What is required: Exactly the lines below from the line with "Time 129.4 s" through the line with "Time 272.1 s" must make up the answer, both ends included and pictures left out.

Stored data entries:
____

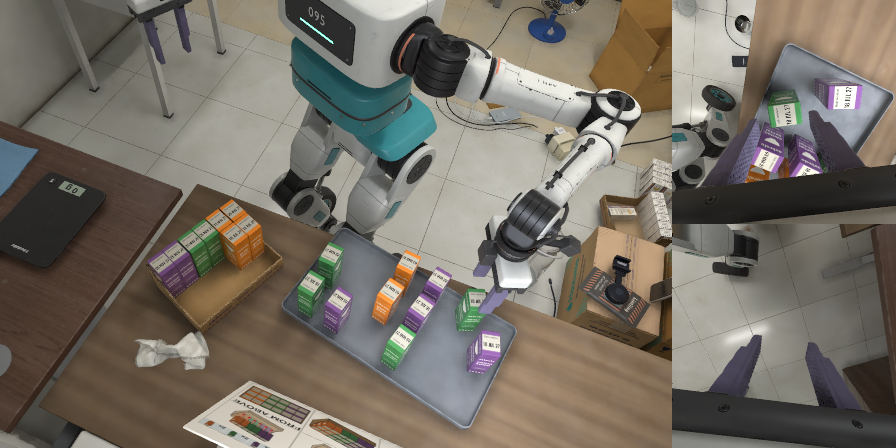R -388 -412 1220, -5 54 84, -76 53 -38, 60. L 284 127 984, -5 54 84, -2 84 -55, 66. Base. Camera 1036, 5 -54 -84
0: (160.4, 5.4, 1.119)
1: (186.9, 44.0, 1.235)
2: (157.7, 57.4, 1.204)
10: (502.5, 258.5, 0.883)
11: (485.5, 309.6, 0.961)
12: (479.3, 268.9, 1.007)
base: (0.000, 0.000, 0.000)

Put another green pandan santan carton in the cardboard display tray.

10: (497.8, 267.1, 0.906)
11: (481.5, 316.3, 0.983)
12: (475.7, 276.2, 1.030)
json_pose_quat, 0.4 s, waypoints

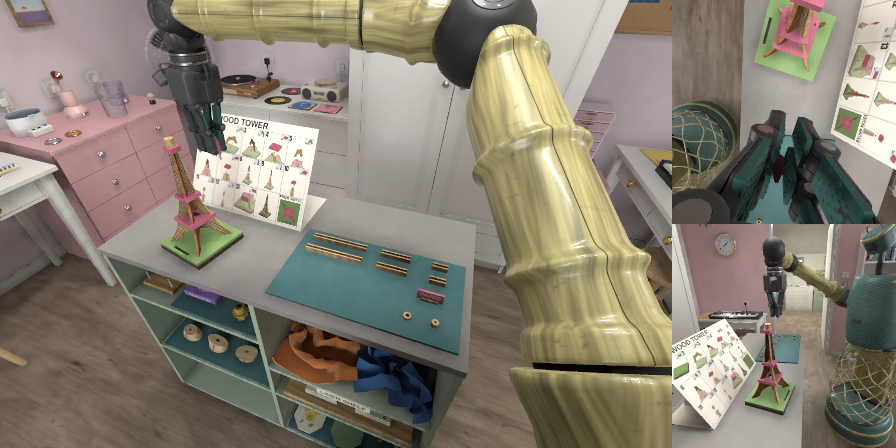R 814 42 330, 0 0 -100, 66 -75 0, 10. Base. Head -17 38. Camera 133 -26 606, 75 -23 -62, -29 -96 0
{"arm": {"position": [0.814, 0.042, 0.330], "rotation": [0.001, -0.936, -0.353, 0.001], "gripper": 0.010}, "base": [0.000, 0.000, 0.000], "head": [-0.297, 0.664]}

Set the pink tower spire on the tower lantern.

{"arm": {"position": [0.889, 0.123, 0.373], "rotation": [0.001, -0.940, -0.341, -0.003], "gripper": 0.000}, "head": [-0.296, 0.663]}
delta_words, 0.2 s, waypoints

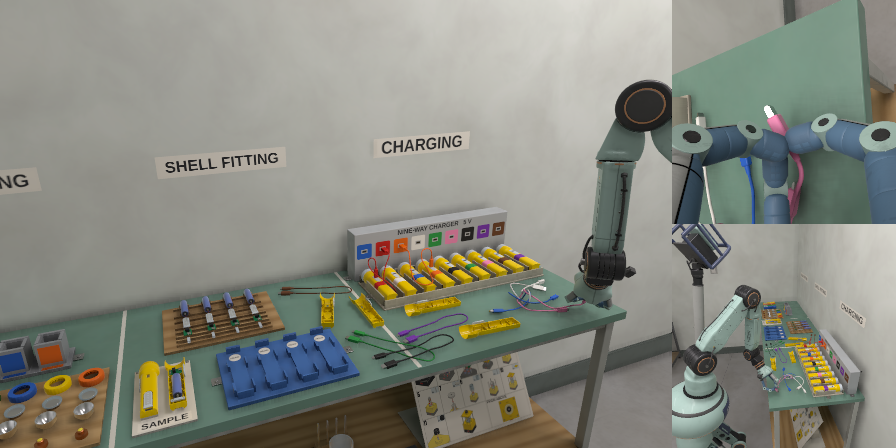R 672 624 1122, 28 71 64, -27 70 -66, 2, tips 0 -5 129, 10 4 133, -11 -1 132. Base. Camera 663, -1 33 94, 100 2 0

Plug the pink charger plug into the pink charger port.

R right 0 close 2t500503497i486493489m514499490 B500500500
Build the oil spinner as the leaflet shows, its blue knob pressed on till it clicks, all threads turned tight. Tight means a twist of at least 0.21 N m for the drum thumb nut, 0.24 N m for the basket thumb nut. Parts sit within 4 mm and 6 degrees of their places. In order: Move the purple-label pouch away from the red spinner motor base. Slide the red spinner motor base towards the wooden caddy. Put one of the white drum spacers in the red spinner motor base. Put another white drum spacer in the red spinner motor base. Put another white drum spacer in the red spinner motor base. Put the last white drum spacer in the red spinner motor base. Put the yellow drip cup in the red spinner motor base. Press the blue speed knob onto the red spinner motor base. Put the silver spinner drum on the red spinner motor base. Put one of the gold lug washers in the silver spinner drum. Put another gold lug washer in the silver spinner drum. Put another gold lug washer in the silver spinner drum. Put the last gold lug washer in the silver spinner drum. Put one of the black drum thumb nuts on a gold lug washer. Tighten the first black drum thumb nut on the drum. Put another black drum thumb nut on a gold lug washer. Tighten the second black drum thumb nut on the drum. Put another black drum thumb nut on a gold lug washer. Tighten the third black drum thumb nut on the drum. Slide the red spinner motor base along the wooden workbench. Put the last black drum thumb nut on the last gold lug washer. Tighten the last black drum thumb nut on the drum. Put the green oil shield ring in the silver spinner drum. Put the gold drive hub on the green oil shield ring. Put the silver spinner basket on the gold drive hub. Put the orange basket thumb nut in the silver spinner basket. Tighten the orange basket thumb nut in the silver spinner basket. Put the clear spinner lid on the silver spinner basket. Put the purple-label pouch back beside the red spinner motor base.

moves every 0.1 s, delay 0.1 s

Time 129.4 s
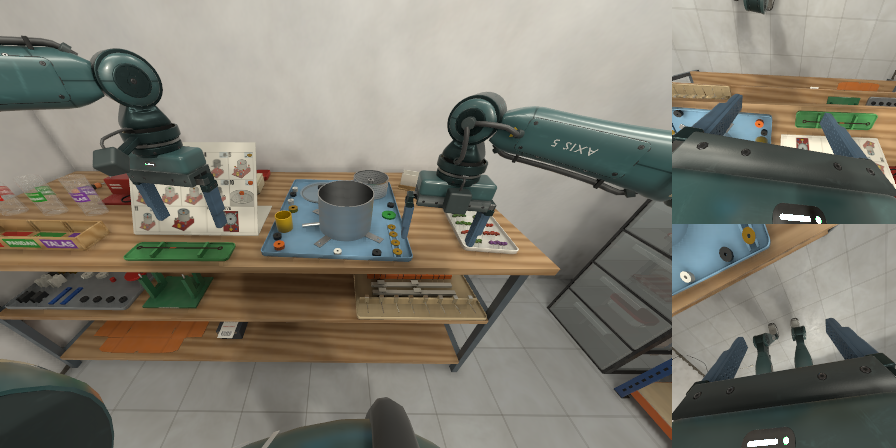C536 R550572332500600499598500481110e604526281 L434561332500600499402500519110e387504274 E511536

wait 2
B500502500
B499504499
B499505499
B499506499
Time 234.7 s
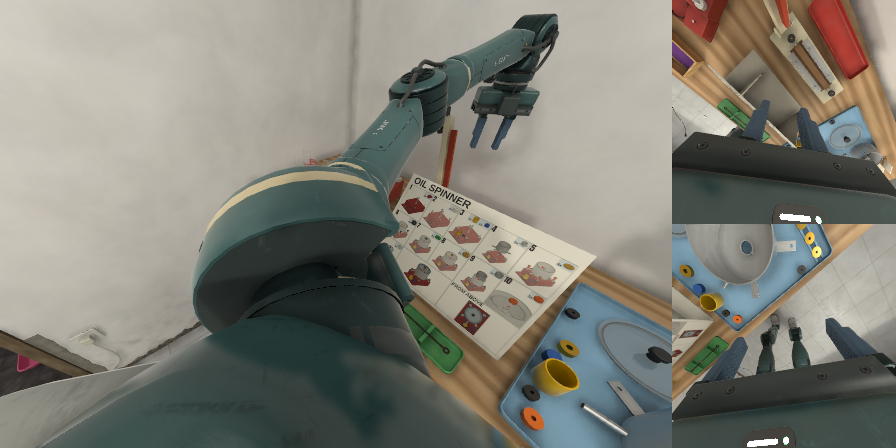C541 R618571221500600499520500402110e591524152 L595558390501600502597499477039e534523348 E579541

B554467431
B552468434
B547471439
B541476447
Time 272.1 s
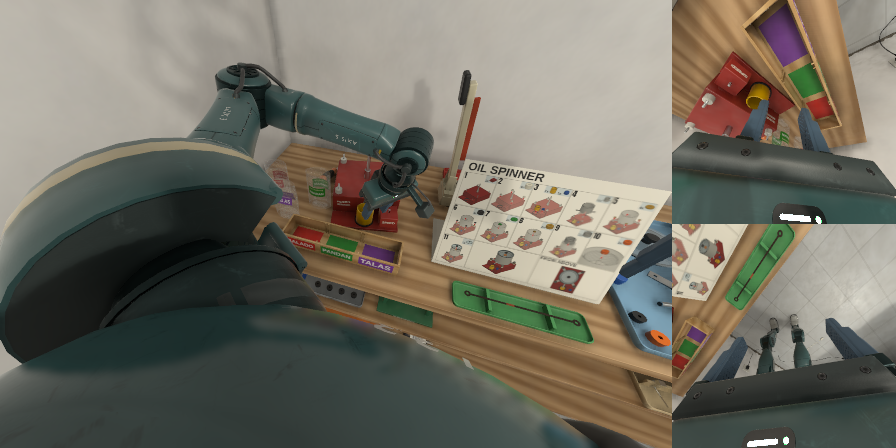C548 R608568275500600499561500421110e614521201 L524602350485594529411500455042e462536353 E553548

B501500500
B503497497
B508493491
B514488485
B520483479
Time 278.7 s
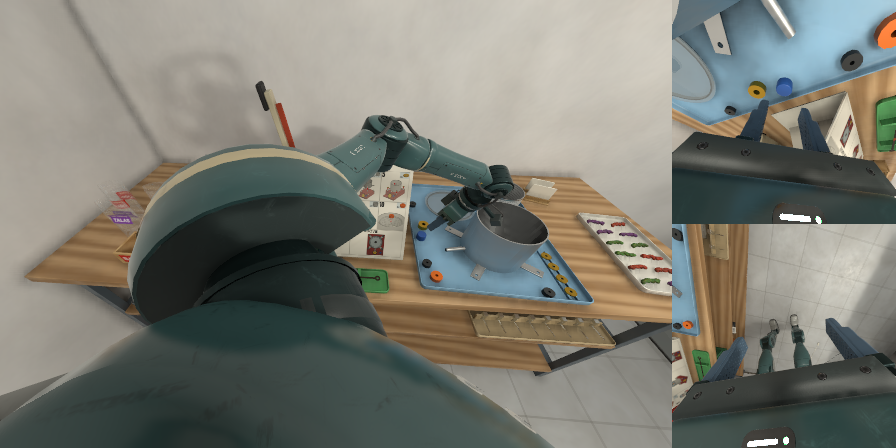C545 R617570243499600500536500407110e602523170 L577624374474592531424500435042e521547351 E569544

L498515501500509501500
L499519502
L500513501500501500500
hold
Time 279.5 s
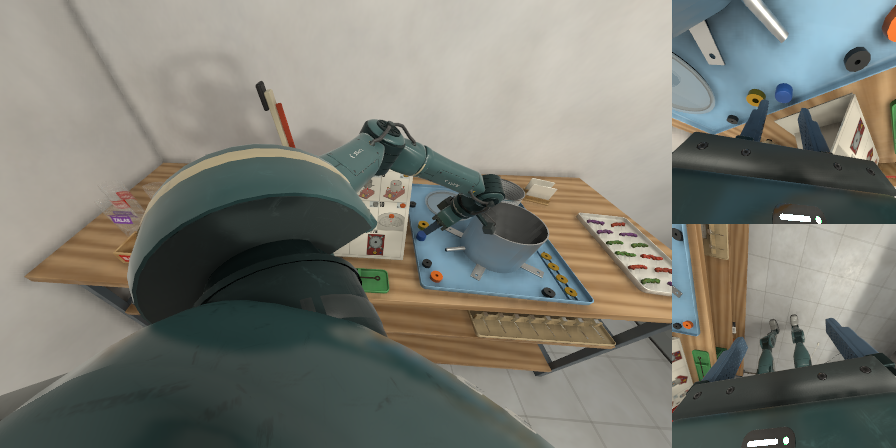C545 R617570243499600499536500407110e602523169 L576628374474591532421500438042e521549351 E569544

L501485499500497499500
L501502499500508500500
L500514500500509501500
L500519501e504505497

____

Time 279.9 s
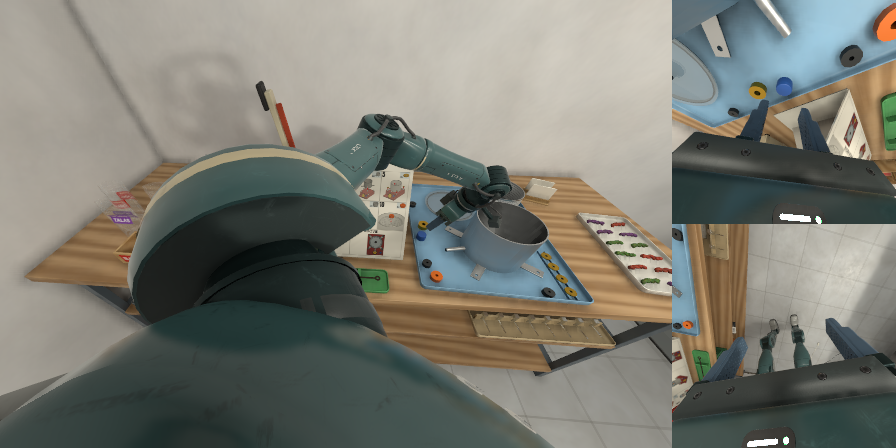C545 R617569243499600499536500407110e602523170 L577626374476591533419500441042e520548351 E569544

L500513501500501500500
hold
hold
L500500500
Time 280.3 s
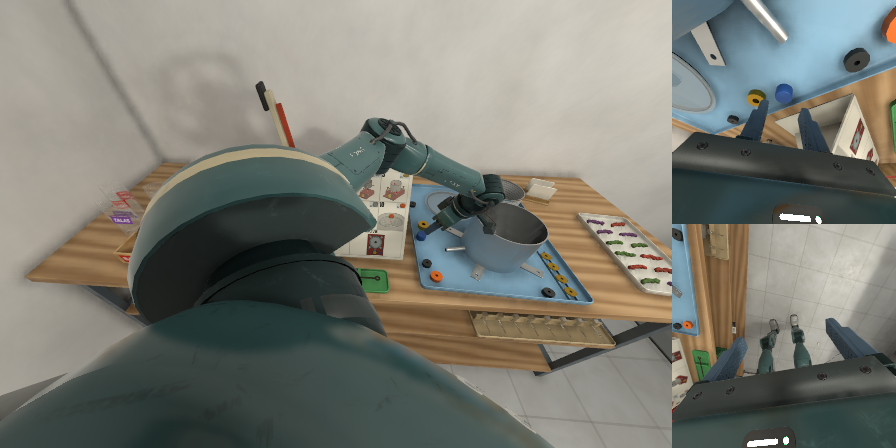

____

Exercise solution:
Time 129.4 s
C536 R550572332500600499598500481110e604526281 L434561332500600499402500519110e387504274 E511536

wait 2
B500502500
B499504499
B499505499
B499506499
Time 234.7 s
C541 R618571221500600499520500402110e591524152 L595558390501600502597499477039e534523348 E579541

B554467431
B552468434
B547471439
B541476447
Time 272.1 s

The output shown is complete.